Deposit Logam Tanah, semuanya berawal saat saya mengunjungi saudara jauh di Bangka Belitung. Saat itu, saya cuma berniat liburan santai, main ke pantai, makan seafood, dan lepas dari hiruk-pikuk kota. Tapi yang saya temukan di sana justru membuka mata saya lebar-lebar.
Saya melihat lahan bekas tambang yang luas sekali—seperti kawah kering penuh air berwarna kecokelatan.
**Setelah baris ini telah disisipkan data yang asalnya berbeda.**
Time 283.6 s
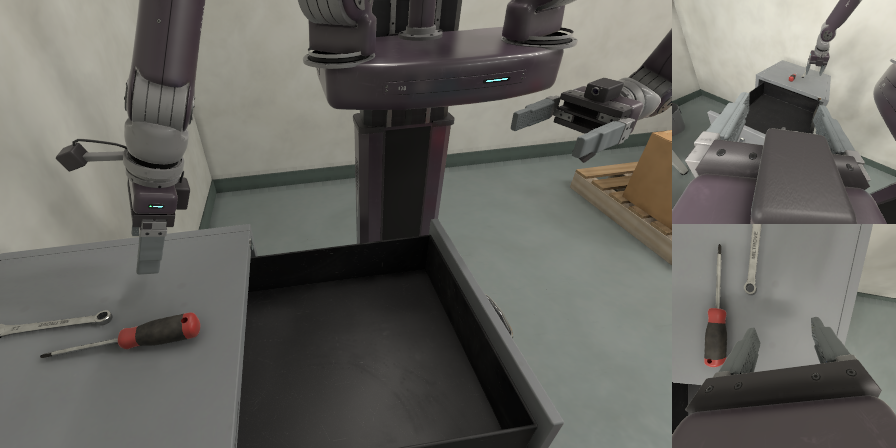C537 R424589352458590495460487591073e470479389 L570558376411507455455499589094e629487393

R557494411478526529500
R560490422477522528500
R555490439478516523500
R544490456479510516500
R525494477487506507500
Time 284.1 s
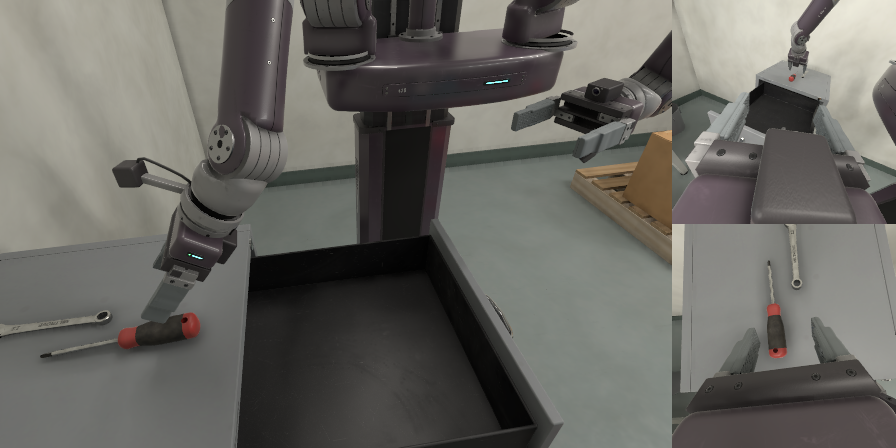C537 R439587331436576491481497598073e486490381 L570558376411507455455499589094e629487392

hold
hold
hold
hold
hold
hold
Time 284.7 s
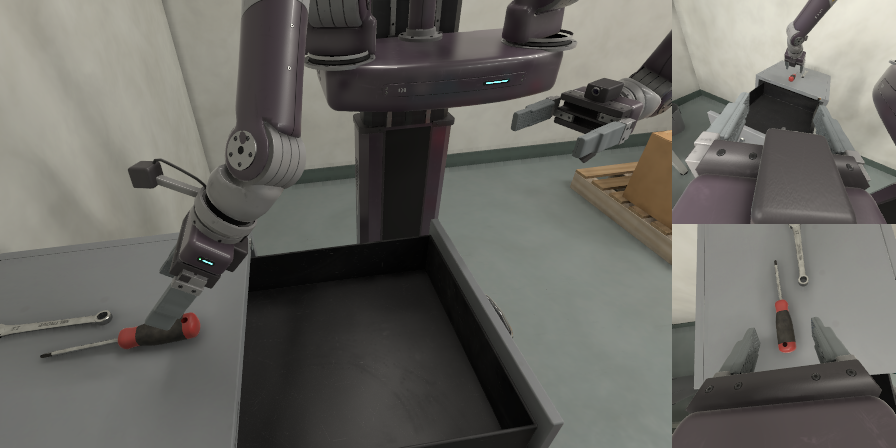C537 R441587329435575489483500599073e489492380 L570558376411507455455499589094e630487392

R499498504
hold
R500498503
Saya kira itu bekas tambang timah, tapi ternyata, warga sekitar bercerita: “Sekarang orang rame cari Deposit Logam Tanah jarang, bukan cuma timah.”
Deposit Logam Tanah jarang?
Saya belum pernah dengar istilah itu sebelumnya.
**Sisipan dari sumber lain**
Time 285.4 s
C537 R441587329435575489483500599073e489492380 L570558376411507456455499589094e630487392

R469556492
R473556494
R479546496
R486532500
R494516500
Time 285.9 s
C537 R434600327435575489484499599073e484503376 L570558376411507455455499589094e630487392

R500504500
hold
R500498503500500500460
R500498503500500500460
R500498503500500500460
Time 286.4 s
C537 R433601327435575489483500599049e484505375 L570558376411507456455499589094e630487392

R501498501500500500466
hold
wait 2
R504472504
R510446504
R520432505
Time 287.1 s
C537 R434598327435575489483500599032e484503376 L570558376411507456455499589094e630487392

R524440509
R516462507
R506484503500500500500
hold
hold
Perkenalan Tak Sengaja dengan Dunia Tambang
Apa Itu Deposit Logam Tanah Jarang?
Setelah pulang ke Jakarta, saya mulai cari tahu.
Deposit Logam Tanah jarang (LTJ) atau rare earth elements adalah sekelompok 17 unsur kimia yang sangat dibutuhkan dalam teknologi modern. Namanya jarang, padahal sebenarnya mereka tidak sejarang itu—yang sulit adalah mengekstraknya karena tersebar dalam konsentrasi rendah.
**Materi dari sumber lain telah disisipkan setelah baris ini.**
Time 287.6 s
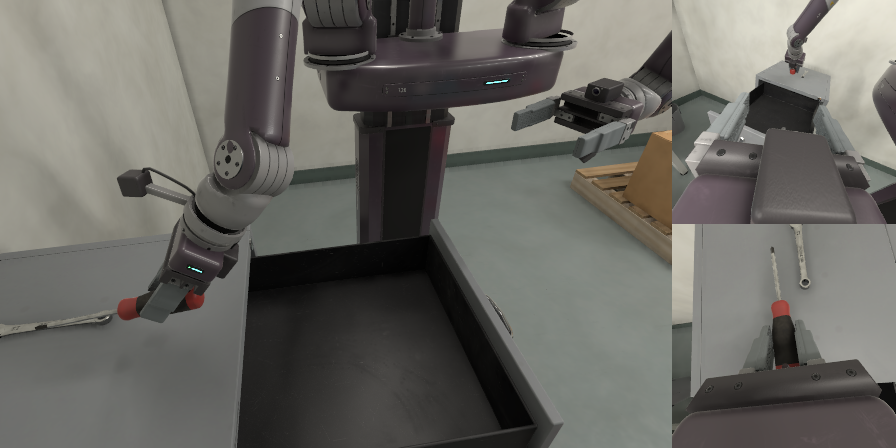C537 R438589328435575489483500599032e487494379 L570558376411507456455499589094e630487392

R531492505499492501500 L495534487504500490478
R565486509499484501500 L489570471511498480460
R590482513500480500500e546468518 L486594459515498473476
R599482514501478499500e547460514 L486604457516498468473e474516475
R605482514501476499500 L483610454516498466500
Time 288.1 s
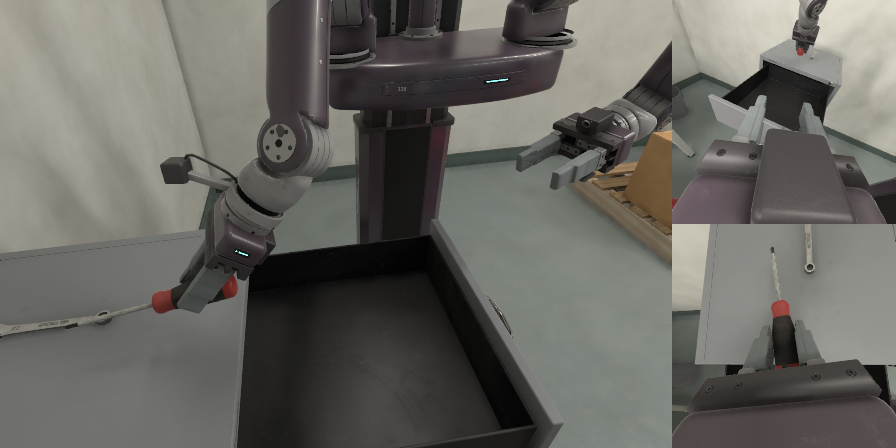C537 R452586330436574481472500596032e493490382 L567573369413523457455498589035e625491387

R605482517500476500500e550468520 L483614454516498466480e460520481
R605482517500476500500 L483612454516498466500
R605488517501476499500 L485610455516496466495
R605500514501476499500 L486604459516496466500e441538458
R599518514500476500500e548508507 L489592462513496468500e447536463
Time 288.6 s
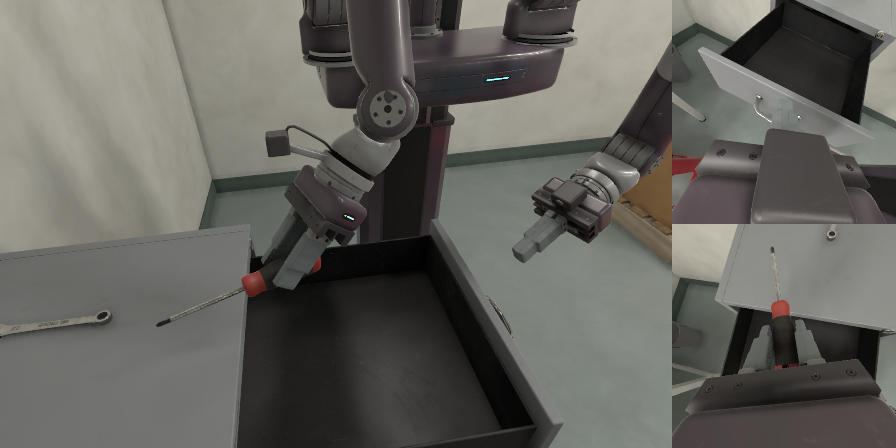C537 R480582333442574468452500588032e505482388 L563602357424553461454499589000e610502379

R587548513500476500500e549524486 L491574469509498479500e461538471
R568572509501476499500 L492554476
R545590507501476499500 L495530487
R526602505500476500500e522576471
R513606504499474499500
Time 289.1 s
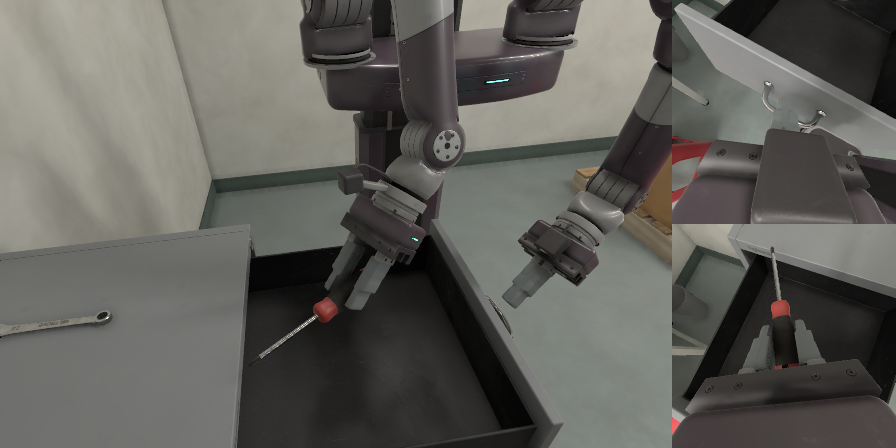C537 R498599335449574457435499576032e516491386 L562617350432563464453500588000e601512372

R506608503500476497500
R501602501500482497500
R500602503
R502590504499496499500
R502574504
Beberapa contoh LTJ antara lain:
Neodymium (Nd): dipakai untuk magnet pada turbin angin dan speaker.
Dysprosium (Dy): dipakai untuk komponen motor kendaraan listrik.
Lanthanum (La): digunakan dalam baterai dan lensa kamera.
Dan ini yang bikin saya melongo:
Hampir semua teknologi canggih—dari HP, laptop, hingga mobil listrik—bergantung pada logam tanah jarang.
Saya jadi mikir, selama ini kita pakai teknologi tanpa tahu dari mana asalnya.
Indonesia dan Deposit Logam Tanah Jarang
Yang bikin saya makin tertarik adalah kenyataan bahwa Indonesia punya cadangan logam tanah jarang yang besar.
Menurut data dari Kementerian ESDM dan berbagai riset geologi:
Deposit LTJ banyak ditemukan di Bangka Belitung, Kalimantan Barat, Sulawesi Tengah, hingga Sumatera Utara.
Seringkali, LTJ ini ditemukan bersamaan dengan tambang timah dan bauksit.
Tapi belum banyak ditambang secara aktif karena keterbatasan teknologi dan regulasi.
Indonesia punya potensi besar jadi pemain global dalam rantai pasok Deposit Logam Tanah jarang, apalagi karena dominasi Cina di pasar dunia mulai memicu kekhawatiran negara-negara Barat.
Pengalaman Langsung Melihat Eksplorasi
Saya sempat diajak oleh kenalan dari universitas teknik untuk ikut studi lapangan di Kalbar, dan di sana saya melihat sendiri aktivitas eksplorasi. Bukan tambang terbuka yang masif, tapi survei geologi: pengeboran tanah, pengambilan sampel, dan pemetaan struktur batuan.
Saya ngobrol dengan penambang lokal. Katanya, banyak investor mulai datang. Tapi sayangnya, masyarakat belum paham apa itu LTJ dan bagaimana dampaknya. Mereka cuma tahu: kalau tanah mereka mengandung LTJ, harganya bisa naik drastis.
Saya mulai gelisah.
Apakah kita siap dengan potensi besar ini? Atau malah akan jadi bumerang kayak dulu waktu eksploitasi batubara dan sawit?
Manfaat Besar, Tapi Risiko Juga Tak Kecil
Saya makin dalam menyelami isu ini dan menemukan bahwa pengelolaan Deposit Logam Tanah jarang sangat kompleks.
Manfaatnya luar biasa:
Menyokong teknologi ramah lingkungan (mobil listrik, energi terbarukan).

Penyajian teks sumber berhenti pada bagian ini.